Personal information
- Full name: Noel Adrian Brett
- Born: 8 September 1975 (age 50) Aldershot, Hampshire, England
- Batting: Right-handed
- Bowling: Right-arm off break

Domestic team information
- 2002: Surrey Cricket Board

Career statistics
| Competition | LA |
| Matches | 2 |
| Runs scored | 2 |
| Batting average | 2.00 |
| 100s/50s | –/– |
| Top score | 2 |
| Balls bowled | 114 |
| Wickets | 1 |
| Bowling average | 129.00 |
| 5 wickets in innings | – |
| 10 wickets in match | – |
| Best bowling | 1/48 |
| Catches/stumpings | –/– |
- Source: Cricinfo, 28 October 2010

= Noel Brett =

English cricketer

Noel Adrian Brett (born 8 September 1975) is a former English cricketer. Brett was a right-handed batsman who bowled right-arm off break. He was born at Aldershot, Hampshire.

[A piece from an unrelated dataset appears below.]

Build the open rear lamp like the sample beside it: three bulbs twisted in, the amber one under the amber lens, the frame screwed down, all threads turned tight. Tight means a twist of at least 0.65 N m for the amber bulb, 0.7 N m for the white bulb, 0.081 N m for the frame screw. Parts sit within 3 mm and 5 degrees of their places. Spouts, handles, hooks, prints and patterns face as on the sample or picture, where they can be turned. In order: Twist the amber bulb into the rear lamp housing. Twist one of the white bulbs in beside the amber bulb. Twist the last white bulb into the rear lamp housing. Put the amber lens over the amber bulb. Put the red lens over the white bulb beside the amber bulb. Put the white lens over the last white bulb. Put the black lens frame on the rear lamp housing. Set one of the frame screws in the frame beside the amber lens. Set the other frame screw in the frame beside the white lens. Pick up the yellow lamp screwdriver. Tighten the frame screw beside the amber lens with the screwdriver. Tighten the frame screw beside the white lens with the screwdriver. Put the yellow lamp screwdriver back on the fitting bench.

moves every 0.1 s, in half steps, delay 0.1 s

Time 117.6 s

Brett represented the Surrey Cricket Board in List A matches against the Gloucestershire Cricket Board and the Essex Cricket Board in the 1st and 2nd rounds of the 2003 Cheltenham & Gloucester Trophy which was played in 2002. In his 2 List A matches, he scored 2 runs at a batting average of 2.00, with a high score of 2. With the ball he took a single wickets at a bowling average of 129.00, with best figures of 1/48.

He appeared on the game show You Bet! with the challenge to run out 20 unguarded wickets within two minutes. He succeeded with 14 seconds to spare.